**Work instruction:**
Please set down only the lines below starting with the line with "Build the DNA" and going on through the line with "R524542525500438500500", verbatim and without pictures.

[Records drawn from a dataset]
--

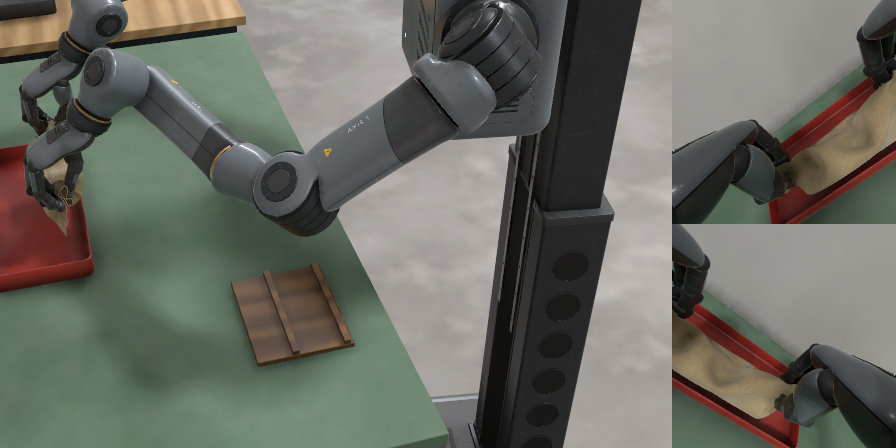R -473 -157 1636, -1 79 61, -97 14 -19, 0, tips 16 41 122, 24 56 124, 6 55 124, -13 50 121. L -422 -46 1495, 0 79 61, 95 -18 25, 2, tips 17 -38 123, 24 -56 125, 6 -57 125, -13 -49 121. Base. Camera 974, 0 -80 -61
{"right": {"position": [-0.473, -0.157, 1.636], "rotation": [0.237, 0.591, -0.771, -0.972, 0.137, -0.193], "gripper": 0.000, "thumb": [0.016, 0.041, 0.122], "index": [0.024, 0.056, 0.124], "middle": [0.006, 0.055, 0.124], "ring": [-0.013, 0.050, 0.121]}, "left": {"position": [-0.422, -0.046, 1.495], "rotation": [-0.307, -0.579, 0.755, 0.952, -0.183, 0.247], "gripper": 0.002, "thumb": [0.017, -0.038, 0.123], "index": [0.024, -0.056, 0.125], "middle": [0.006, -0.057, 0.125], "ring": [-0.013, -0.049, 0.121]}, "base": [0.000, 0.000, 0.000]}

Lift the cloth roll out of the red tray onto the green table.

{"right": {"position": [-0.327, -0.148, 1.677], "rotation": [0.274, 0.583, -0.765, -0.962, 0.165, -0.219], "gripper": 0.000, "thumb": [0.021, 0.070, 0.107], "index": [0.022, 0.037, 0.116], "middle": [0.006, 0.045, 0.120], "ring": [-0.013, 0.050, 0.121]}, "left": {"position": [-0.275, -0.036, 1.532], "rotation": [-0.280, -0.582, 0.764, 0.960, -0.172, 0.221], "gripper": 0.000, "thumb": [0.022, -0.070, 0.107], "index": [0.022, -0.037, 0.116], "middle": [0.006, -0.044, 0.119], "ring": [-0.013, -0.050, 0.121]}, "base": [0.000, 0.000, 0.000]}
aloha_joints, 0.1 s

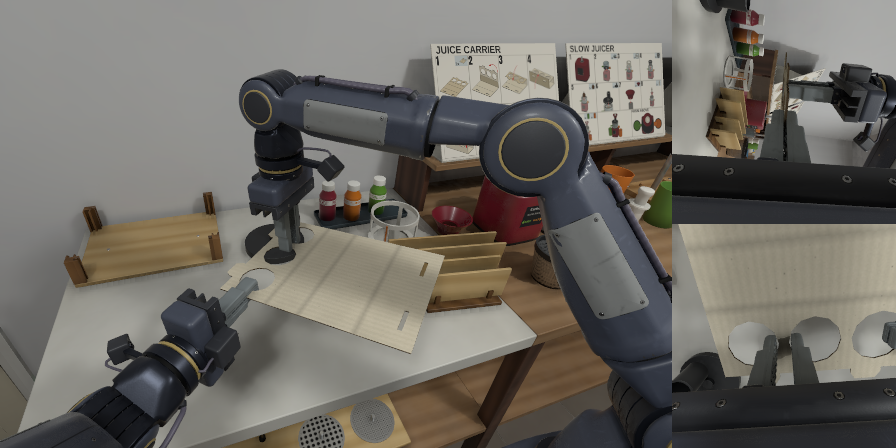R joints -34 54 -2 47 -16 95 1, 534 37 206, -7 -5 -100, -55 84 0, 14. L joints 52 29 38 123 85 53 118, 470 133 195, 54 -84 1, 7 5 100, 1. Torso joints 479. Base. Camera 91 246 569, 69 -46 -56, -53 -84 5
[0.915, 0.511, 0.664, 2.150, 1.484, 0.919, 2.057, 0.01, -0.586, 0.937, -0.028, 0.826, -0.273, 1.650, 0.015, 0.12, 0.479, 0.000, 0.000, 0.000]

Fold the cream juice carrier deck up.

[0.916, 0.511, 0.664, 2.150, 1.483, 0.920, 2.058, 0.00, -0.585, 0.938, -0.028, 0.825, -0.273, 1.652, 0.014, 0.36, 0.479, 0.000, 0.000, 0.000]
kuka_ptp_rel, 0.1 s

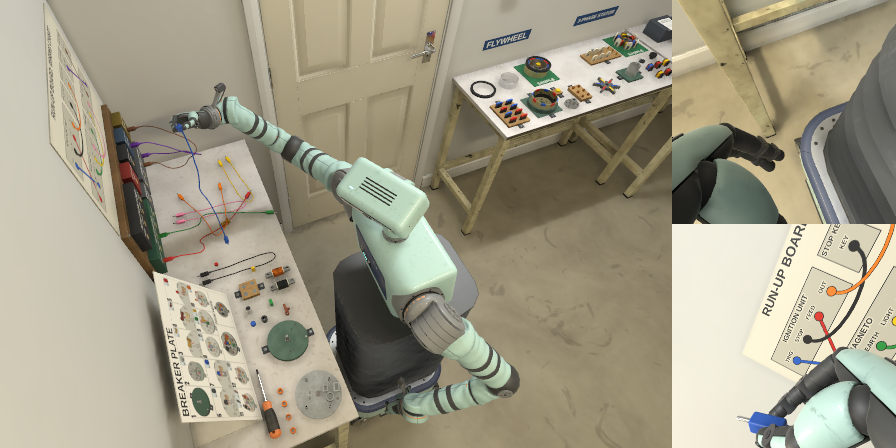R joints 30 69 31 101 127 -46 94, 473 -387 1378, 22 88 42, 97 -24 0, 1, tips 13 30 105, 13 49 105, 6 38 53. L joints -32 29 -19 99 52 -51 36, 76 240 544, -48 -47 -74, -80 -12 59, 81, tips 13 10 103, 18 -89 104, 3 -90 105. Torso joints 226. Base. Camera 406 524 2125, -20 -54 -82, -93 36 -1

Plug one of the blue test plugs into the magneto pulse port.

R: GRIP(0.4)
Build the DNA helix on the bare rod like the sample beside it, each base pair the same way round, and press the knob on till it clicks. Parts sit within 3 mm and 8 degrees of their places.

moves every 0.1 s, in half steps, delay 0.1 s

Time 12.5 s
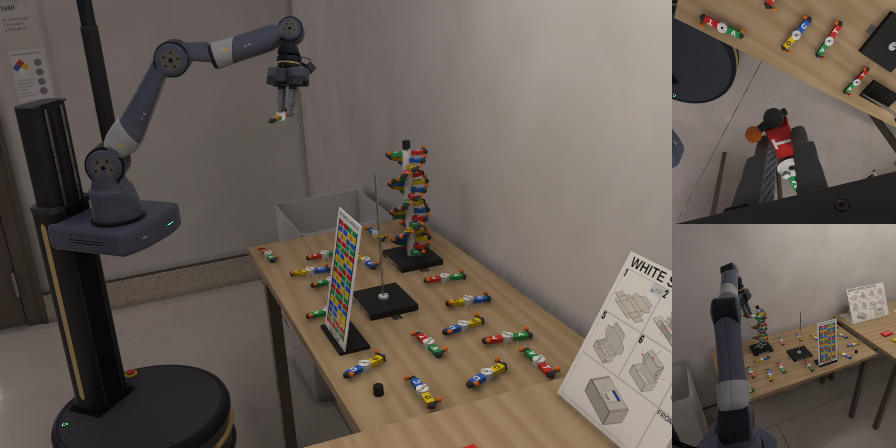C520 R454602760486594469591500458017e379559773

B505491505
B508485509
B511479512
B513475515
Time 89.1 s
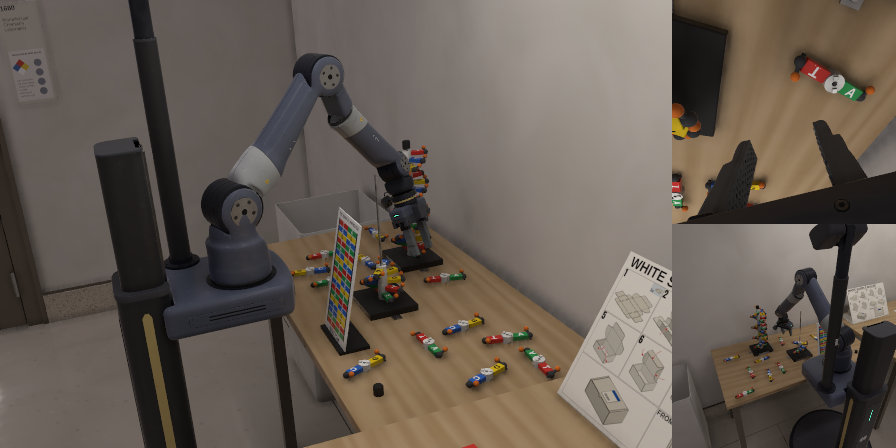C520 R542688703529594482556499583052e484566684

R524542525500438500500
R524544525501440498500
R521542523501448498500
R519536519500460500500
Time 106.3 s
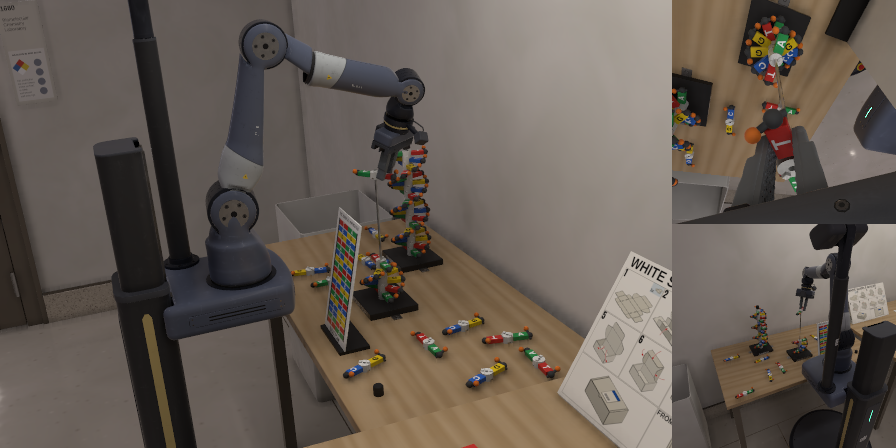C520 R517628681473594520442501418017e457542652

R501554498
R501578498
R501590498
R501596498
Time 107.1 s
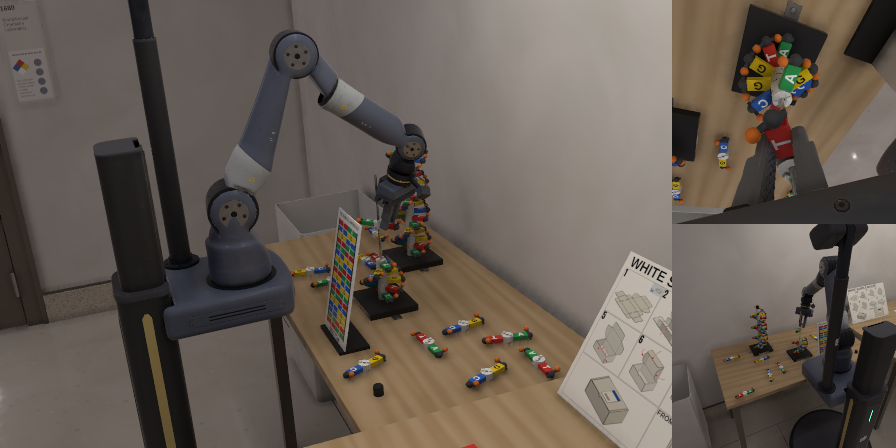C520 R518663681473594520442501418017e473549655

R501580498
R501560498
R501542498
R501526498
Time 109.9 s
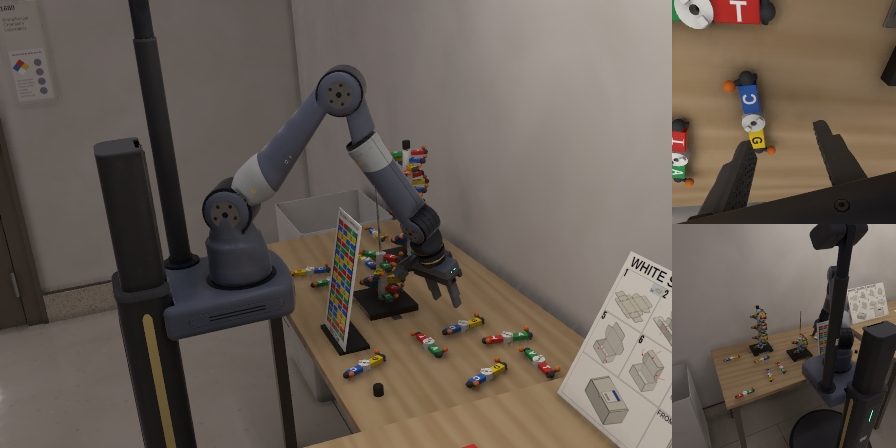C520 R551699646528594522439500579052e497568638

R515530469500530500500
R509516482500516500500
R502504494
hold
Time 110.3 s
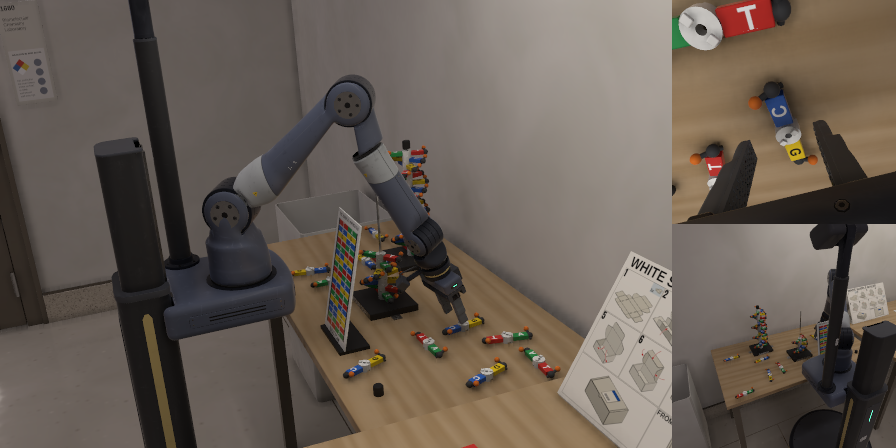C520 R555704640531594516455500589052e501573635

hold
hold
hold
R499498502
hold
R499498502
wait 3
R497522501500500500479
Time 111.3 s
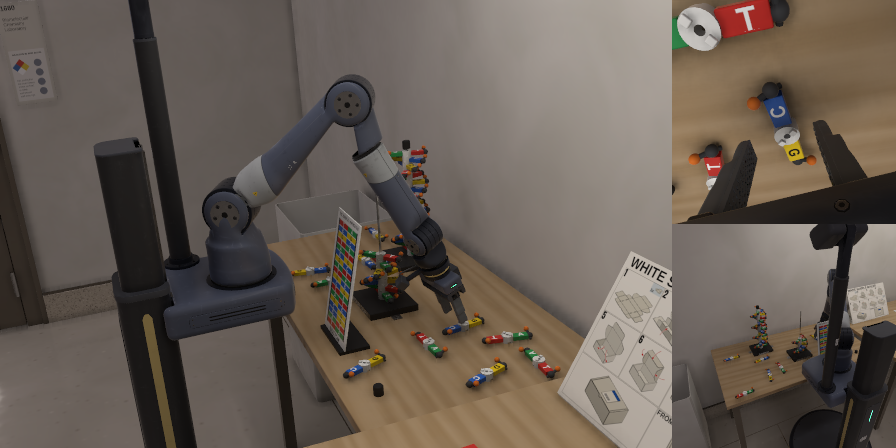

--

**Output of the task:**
Build the DNA helix on the bare rod like the sample beside it, each base pair the same way round, and press the knob on till it clicks. Parts sit within 3 mm and 8 degrees of their places.

moves every 0.1 s, in half steps, delay 0.1 s

Time 12.5 s
C520 R454602760486594469591500458017e379559773

B505491505
B508485509
B511479512
B513475515
Time 89.1 s
C520 R542688703529594482556499583052e484566684

R524542525500438500500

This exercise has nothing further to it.